It's definitely true that putting the burden of consistency on developers (inste...

davidgay · on Sept 21, 2018

It's worth noting that Cloud Datastore's follow-on, Cloud Firestore, does provide strong consistency, and includes a "Datastore mode" that supports the Datastore API.

Firestore is currently in beta, but once it's GA we will be migrating all Datastore users to Firestore: https://cloud.google.com/datastore/docs/upgrade-to-firestore

Disclaimer: I work on Cloud Datastore/Firestore.

stingraycharles · on Sept 21, 2018

I always got the impression that Firestore is more aimed towards mobile apps rather than backend applications, and as such more or less a different kind of product. Is this not the case?

davidgay · on Sept 21, 2018

Datastore was initially designed for use from App Engine, i.e., an easy start, no management, automatic scaling environment ("serverless" to use the current in-vogue term).

I would view the Firestore API as a further extension (the "Datastore Mode" functionality was always an element of the design) of that paradigm, extending to the case where you have no trusted piece of code to mediate requests to the database, thus allowing direct use from, e.g., mobile apps (at which point other issues such as disconnected operation surface).

So not so much a "different kind of product" and more a product that supports a strict superset of use cases.

thesandlord · on Sept 21, 2018

While Firestore has a Android/iOS/Web SDK, it also has great backend support (Python, Java, Node, Go, Ruby, C#, PHP) as well. The "realtime" features of Firestore are better suited for mobile IMO, but using Firestore as a scalable, consistent, document/nosql database for your backend is definetly a good use for it.

I actually think most of the server SDKs don't even expose many of the realtime APIs. Maybe they will in the future, but it shows that you can use Firestore like a normal database just fine.

(I work for GCP)

wikibob · on Sept 21, 2018

I’m guessing that Nomulus is your project?

I ran across it before and just wanted to say it’s really cool that this is open sourced.

CydeWeys · on Sept 21, 2018

I'm the tech lead of it. Glad to hear that you've heard of it before, and yeah, I think it's pretty cool it's open sourced too, which is why I made it happen! https://opensource.googleblog.com/2016/10/introducing-nomulu...
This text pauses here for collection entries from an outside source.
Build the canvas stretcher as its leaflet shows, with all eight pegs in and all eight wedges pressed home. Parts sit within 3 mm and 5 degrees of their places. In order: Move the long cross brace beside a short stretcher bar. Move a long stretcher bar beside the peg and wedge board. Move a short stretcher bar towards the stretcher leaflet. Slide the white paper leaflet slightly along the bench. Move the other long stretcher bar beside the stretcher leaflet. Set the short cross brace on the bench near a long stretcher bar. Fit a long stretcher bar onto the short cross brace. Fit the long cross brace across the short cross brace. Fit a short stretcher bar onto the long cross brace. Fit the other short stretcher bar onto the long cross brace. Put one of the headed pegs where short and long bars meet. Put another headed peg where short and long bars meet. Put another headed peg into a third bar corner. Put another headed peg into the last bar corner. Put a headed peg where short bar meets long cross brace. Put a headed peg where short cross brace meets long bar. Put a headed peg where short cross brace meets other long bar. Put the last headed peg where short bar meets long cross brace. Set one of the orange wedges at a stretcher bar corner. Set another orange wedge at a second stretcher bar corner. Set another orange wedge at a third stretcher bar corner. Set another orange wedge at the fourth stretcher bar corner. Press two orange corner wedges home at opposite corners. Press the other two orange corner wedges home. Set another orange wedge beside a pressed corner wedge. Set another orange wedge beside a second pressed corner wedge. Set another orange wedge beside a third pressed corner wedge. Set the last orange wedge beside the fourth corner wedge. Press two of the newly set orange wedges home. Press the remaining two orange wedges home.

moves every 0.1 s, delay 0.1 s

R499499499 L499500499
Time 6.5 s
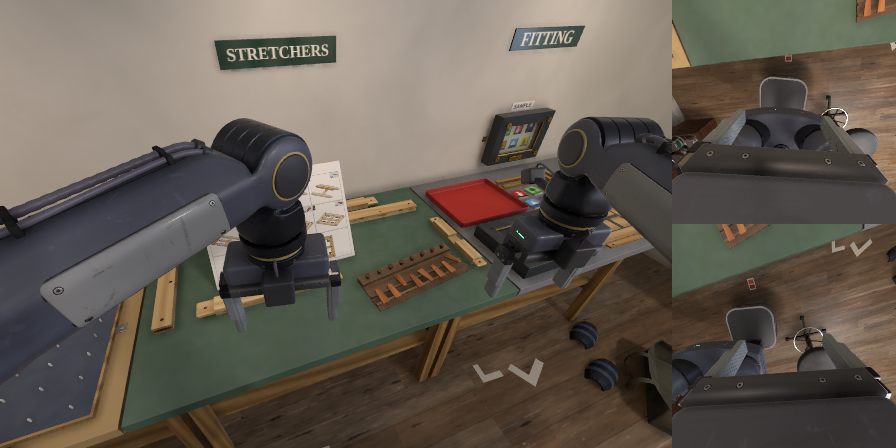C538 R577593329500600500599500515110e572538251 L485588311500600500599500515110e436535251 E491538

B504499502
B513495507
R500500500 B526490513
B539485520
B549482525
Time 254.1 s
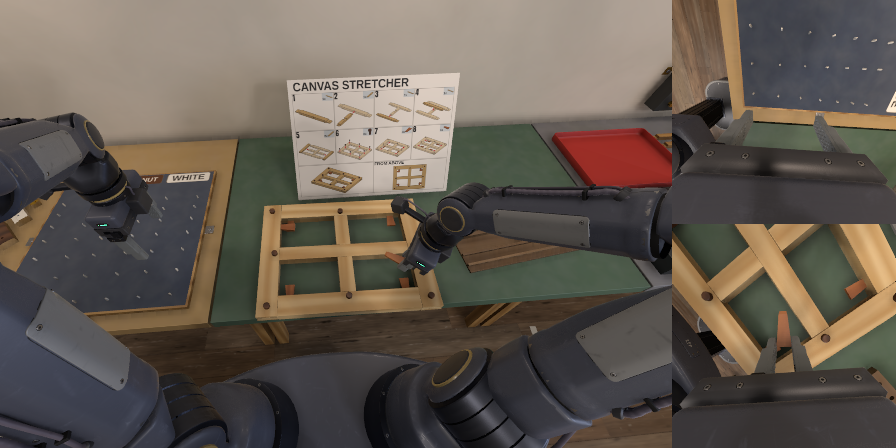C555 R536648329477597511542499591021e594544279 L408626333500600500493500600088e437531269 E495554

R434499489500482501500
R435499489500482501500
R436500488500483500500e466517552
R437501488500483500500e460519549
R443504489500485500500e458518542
guillon · on Sept 23, 2018

Any idea if any company is planning to create an offer dedicates To .BRAND new gTLDs?

erikb · on Sept 21, 2018

Why does anybody need to provide consistency? Often you don't have complete consistency anyways. There are bugs, there are time delays, there is parallel processing. Why even have the requirement?

CydeWeys · on Sept 21, 2018

Let me expand on an example issue that comes up.
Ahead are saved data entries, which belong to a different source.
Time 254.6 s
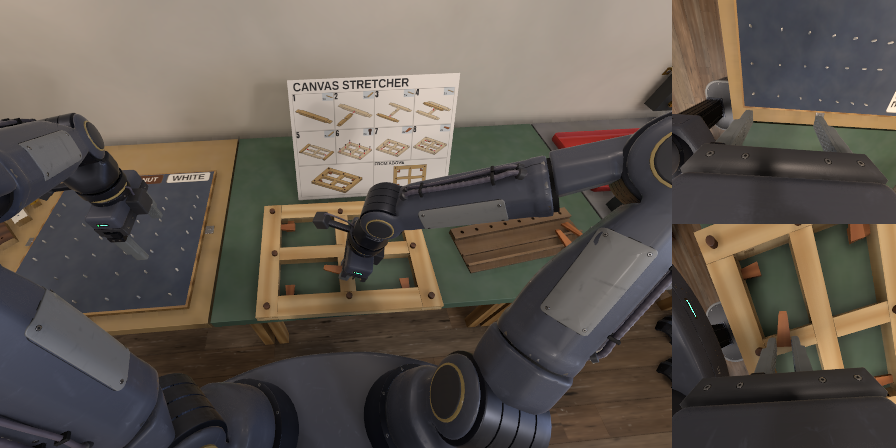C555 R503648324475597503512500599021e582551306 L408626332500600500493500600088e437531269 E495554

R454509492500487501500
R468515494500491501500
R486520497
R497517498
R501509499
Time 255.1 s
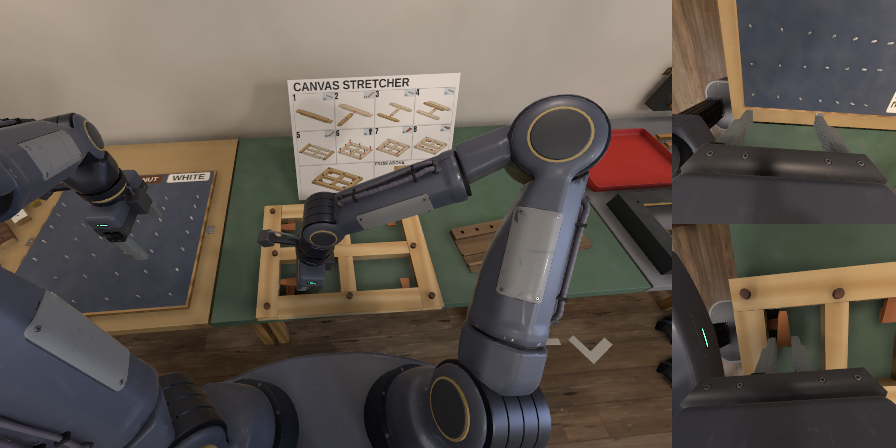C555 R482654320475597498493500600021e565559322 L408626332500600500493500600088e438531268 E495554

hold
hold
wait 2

Nomulus is software that runs a domain name registry, including most notably the .app TLD. There are three fundamental objects at play here; the domains themselves, contacts (ownership information that goes into WHOIS), and hosts (nameserver information that feeds into DNS). There's a many-to-many relationship here, in that contacts and hosts can be reused over an arbitrarily large number of domains.
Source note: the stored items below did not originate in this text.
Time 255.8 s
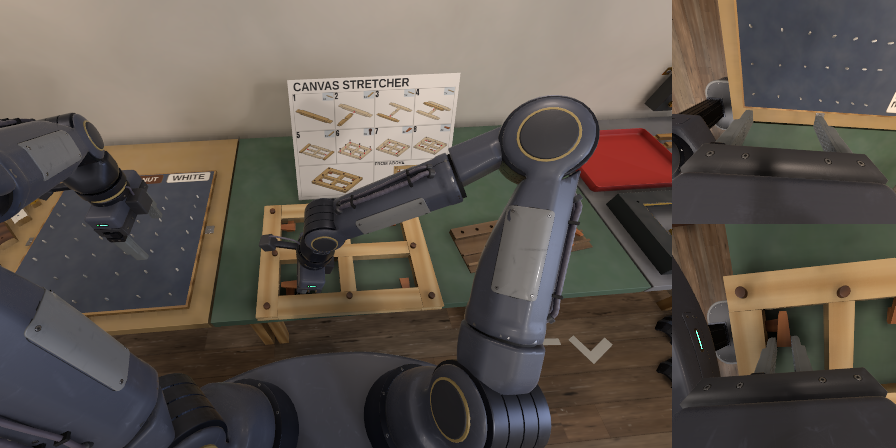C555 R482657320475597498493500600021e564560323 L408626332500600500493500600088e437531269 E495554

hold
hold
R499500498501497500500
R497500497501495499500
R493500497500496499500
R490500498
The problem is that you can't perform transactions over an arbitrarily large number of different objects in Cloud Datastore; you're limited to enlisting a maximum of 25 entity groups. This means that you can't perform operations that are strongly consistent when contacts or hosts are reused too often. This situation comes up a lot; registrars tend to reuse the same nameservers across many domains, as well as the contacts used for privacy/proxy services.

These problems don't arise in a relational SQL database, because you can simply JOIN the relevant tables together (provided you have the correct indexes set up) and then perform your operations in a strongly consistent manner. That trades off scalability for consistency though, whereas in Spanner you give up neither.

erikb · on Sept 21, 2018

I don't see how this relates to the question whether consistency is needed. If two tables only have 80% of all the rows that you expect you can STILL do a join on them. It's just that the join, just like your original data, is not containing all data sets. The join itself will not raise an exception because of that.

CydeWeys · on Sept 21, 2018

Strong consistency is required because you cannot delete/rename a host or contact if it is in use at all. Hence the requirement for strong consistency. It's not good enough to say that you can go ahead with the operation because it's not used by at least 80% of domains; you need to know that it's not in used by any domains.

zzzcpan · on Sept 21, 2018

Well, it's pretty hard to even find applications that require strong global consistency and are willing to sacrifice latency for that. Typically apps don't need much consistency at all and can sacrifice some data instead, like with most RDBMS setups in the wild. Beyond that SEC (strong eventual consistency) covers pretty much all consistency needs there are.

erikb · on Sept 21, 2018

> it's pretty hard to even find applications that require strong global consistency

Exactly my point, even a little generalized. The world isn't consistent, why always put unrealistic constraints unto ourselves. If we change from "I really need to have all the datasets in all of their truthest form" and instead go with "well there is some data coming, better than nothing" the whole system might be even more reliable. Things in the middle won't die just because the world is imperfect.